American born, Mike began playing harmonica in 1967 at age 14. Mike’s father, Dick Richards –member local 802 AFM in NYC, was a busy, working Jazz bassist and vocalist from 1940’s to 1970’s. Despite all that, Mike first found the harmonica and gravitated to the sounds of Chicago Blues music, Rhythm & Blues and even the Folk Blues that was surging from the depths of New York’s Greenwich Village night clubs at that time.
He was profoundly influenced by the playing of Paul Butterfield, Junior Wells, James Cotton and Little Walter Jacobs.
By the early 1970’s he had developed his technique on the “blues” or diatonic harmonica and found his way to Boston where he soon became a local figure in the vibrant music scene that was happening there.
Turk performed or “sat in” with performers such as Bonnie Raitt, Lowel Fulsom, Hound Dog Taylor, Charlie Musselwhite Band and even Dave Van Ronk and Steve Goodman.
Eventually, Turk landed in the prominent New England Country & Western band of John Lincoln Wright & The Sourmash Boys. It was this period in the 70’s that Turk began to explore the possibilities of the chromatic or “Jazz” harmonica. He left Wright’s band after about 1 year, after which, he spent the period from 1978 –1980 at the Berklee College of Music. This, then, afforded Mike the “tools” so to speak to understanding the technique and musical approach of the great jazz phenomenon Jean “Toots” Thielemans.
Although Toots is European, Belgian born, the fire in his playing comes from the profound influences and inspirations of the great American Jazz players such as Benny Goodman, Charlie Parker and Zoot Sims. Toots’ early albums are American productions accompanied by some of the heaviest Jazz & Bebop players at that time.…” I’ll always think of the music on Thielemans” Columbia and Riverside recordings as amazing American Jazz experiences!” Turk remarks.
As Tony Mowad, the Pittsburgh jazz radio host and journalist often emphasized,… “ Jazz is the gift that America gave to the world”.
With all this in mind Turk began to formulate his ideas on the Harmonica with an almost purely “American” approach using the technique established by Toots Thielemans.

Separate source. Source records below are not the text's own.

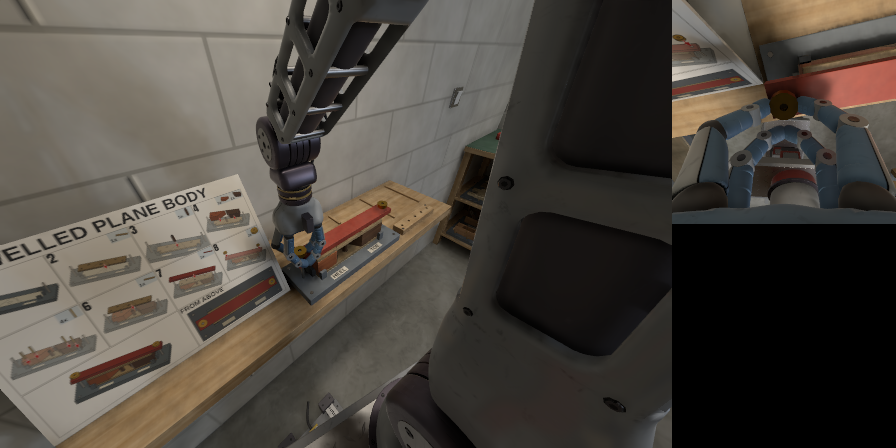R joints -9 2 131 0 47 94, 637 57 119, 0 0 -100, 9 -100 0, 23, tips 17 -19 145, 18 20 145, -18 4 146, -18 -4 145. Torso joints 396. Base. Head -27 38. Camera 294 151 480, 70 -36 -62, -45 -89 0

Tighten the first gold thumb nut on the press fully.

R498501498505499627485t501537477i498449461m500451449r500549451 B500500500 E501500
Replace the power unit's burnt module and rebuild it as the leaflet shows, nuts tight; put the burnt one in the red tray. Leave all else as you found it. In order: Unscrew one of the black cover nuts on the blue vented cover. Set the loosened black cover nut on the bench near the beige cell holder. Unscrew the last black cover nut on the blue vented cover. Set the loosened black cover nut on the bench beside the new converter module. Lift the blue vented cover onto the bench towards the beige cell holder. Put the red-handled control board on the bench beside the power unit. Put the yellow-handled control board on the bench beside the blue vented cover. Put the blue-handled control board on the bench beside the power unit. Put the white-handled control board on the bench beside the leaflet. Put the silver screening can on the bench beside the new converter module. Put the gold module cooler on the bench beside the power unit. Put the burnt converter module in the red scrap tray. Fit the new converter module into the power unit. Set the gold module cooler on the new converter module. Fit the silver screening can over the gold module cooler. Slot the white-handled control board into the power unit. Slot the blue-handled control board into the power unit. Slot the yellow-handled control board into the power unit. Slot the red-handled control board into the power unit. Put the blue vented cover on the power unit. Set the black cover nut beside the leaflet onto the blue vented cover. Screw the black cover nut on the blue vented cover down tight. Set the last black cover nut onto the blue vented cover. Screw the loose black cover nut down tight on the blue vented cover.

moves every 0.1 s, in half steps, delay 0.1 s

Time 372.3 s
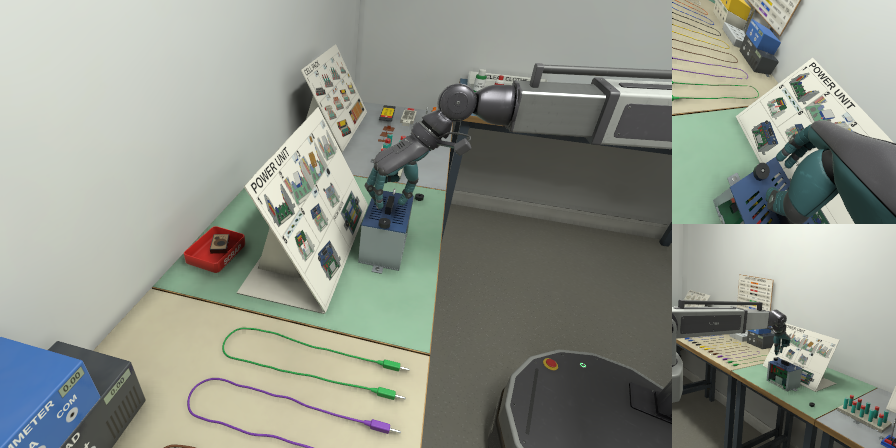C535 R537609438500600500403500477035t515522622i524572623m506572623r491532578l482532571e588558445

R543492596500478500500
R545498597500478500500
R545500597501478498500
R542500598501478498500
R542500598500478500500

Eventually, Turk’s influences would come from a virtual textbook of Bebop and Modern Jazz written by the likes of Charlie Parker, Sonny Stiit, Dizzy Gillespie, Dextor Gordon, Cannonball Adderly, Lee Morgan, Chet Baker, Gerry Mulligan, Pepper Adams, Ben Webster, Stan Getz, Wes Montgomery, Milt Jackson, Bill Evans, Lucky Thompson, Hank Mobley…many more, East Coast Bop & West Coast Cool!

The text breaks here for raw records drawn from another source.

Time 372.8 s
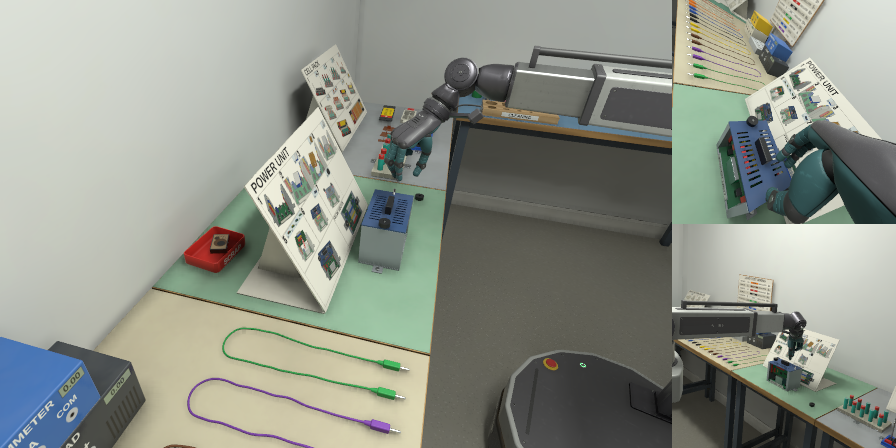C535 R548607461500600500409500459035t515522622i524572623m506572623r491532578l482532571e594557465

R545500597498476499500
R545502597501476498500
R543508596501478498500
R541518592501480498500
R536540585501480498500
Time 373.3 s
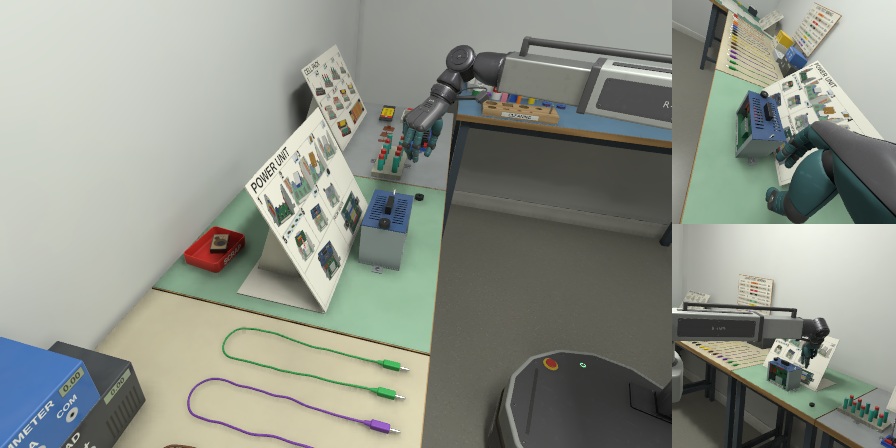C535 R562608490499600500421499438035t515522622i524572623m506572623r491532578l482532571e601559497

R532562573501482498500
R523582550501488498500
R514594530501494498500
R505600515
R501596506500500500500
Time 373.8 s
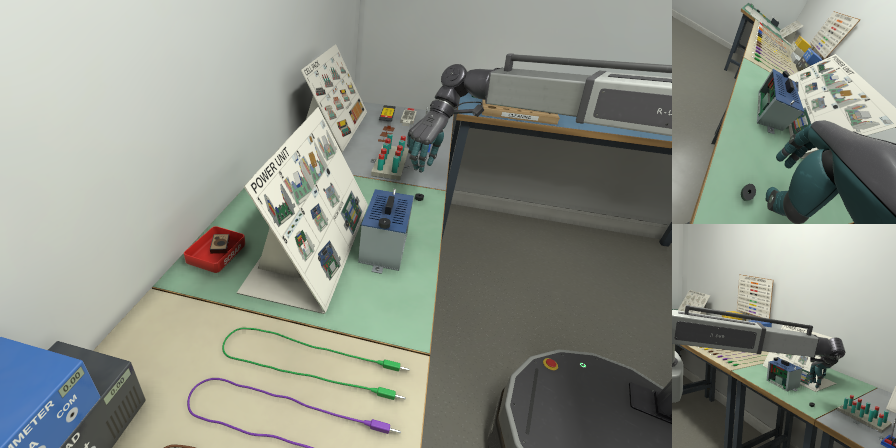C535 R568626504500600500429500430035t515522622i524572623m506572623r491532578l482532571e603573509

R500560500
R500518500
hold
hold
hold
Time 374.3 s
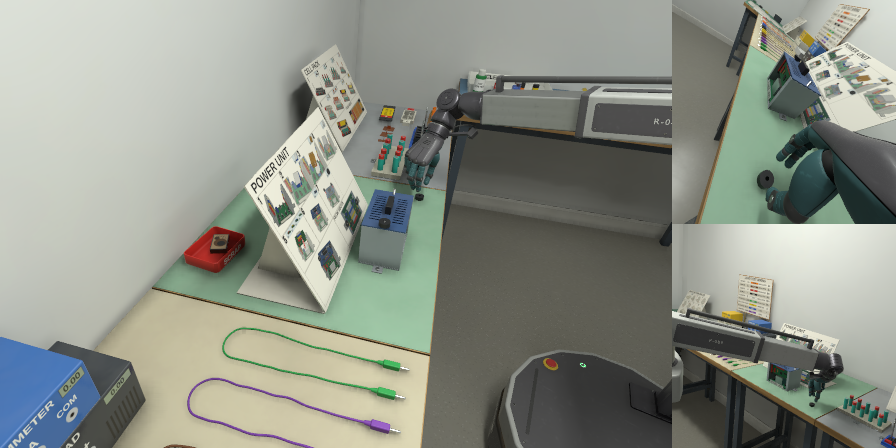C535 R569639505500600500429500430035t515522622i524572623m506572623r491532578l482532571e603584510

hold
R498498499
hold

In the 1980’s & 1990’s Turk remained in Boston as a working Jazz harmonicist performing in concerts, clubs and as an “on call” studio musician. Turk traveled to New York City during this period to work on various TV & Radio commercial soundtracks ( see Anthology CD)
In this period Turk performed and collaborated with great Boston players such as Gray Sargent and Marshall Wood ( presently with Tony Bennett) and had the great honor to play with Dave McKenna from time to time. Other somewhat unsung, top-notch Boston players include Jeff Stout, Dick Johnson, Jon Wheatley, Lou Columbo, Ray Santisi, Paul Schmelling, Paul Broadnax, John Lockwood, Bob Guilloti, the great Joe Hunt and also Alan Dawson…..many more great players not mentioned here!
Recently, Turk had the great pleasure of sharing the Scullers Jazz Club concert stage with jazz vocalist Rebecca Parris and her band consisting of Brad Hatfield, Peter Kontrimus and Jim Lattini.
Mike Turk’s American jazz influences played on the chromatic harmonica are exemplified throughout his recording career.
“Harmonica Salad” includes jazz tunes such as ” Lament” ( J.J. Johnson), “Half Nelson” (Miles Davis), “The Mooch” ( Ellington).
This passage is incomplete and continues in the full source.